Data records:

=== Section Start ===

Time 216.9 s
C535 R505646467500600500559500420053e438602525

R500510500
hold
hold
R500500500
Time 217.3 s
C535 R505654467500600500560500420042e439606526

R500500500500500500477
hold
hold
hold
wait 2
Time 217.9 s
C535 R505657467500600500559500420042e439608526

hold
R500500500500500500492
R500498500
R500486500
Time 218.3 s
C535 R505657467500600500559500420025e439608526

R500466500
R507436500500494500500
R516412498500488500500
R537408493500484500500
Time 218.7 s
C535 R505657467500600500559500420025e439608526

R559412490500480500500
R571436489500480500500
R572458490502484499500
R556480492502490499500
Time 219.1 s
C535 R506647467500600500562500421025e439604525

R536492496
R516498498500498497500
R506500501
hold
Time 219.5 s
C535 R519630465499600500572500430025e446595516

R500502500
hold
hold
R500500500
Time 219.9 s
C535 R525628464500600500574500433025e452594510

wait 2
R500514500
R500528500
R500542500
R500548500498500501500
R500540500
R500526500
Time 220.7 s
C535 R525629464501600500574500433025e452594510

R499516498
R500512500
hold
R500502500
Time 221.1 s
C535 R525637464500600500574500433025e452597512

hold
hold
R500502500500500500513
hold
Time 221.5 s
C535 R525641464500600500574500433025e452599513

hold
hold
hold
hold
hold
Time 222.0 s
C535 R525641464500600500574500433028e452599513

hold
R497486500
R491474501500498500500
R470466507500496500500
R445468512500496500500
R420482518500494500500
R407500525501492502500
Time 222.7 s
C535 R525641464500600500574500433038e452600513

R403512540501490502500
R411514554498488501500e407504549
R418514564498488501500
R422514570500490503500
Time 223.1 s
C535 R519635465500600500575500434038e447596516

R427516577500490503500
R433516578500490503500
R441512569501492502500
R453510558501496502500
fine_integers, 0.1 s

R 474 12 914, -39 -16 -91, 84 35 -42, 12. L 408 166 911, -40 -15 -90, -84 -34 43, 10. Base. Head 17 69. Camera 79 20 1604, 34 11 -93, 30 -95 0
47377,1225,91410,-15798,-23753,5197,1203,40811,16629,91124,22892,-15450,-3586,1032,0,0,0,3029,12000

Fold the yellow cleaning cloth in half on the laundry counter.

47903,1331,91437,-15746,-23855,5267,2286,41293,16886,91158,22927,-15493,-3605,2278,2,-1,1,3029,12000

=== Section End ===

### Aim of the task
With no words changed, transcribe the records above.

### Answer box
Time 216.9 s
C535 R505646467500600500559500420053e438602525

R500510500
hold
hold
R500500500
Time 217.3 s
C535 R505654467500600500560500420042e439606526

R500500500500500500477
hold
hold
hold
wait 2
Time 217.9 s
C535 R505657467500600500559500420042e439608526

hold
R500500500500500500492
R500498500
R500486500
Time 218.3 s
C535 R505657467500600500559500420025e439608526

R500466500
R507436500500494500500
R516412498500488500500
R537408493500484500500
Time 218.7 s
C535 R505657467500600500559500420025e439608526

R559412490500480500500
R571436489500480500500
R572458490502484499500
R556480492502490499500
Time 219.1 s
C535 R506647467500600500562500421025e439604525

R536492496
R516498498500498497500
R506500501
hold
Time 219.5 s
C535 R519630465499600500572500430025e446595516

R500502500
hold
hold
R500500500
Time 219.9 s
C535 R525628464500600500574500433025e452594510

wait 2
R500514500
R500528500
R500542500
R500548500498500501500
R500540500
R500526500
Time 220.7 s
C535 R525629464501600500574500433025e452594510

R499516498
R500512500
hold
R500502500
Time 221.1 s
C535 R525637464500600500574500433025e452597512

hold
hold
R500502500500500500513
hold
Time 221.5 s
C535 R525641464500600500574500433025e452599513

hold
hold
hold
hold
hold
Time 222.0 s
C535 R525641464500600500574500433028e452599513

hold
R497486500
R491474501500498500500
R470466507500496500500
R445468512500496500500
R420482518500494500500
R407500525501492502500
Time 222.7 s
C535 R525641464500600500574500433038e452600513

R403512540501490502500
R411514554498488501500e407504549
R418514564498488501500
R422514570500490503500
Time 223.1 s
C535 R519635465500600500575500434038e447596516

R427516577500490503500
R433516578500490503500
R441512569501492502500
R453510558501496502500
fine_integers, 0.1 s

R 474 12 914, -39 -16 -91, 84 35 -42, 12. L 408 166 911, -40 -15 -90, -84 -34 43, 10. Base. Head 17 69. Camera 79 20 1604, 34 11 -93, 30 -95 0
47377,1225,91410,-15798,-23753,5197,1203,40811,16629,91124,22892,-15450,-3586,1032,0,0,0,3029,12000

Fold the yellow cleaning cloth in half on the laundry counter.

47903,1331,91437,-15746,-23855,5267,2286,41293,16886,91158,22927,-15493,-3605,2278,2,-1,1,3029,12000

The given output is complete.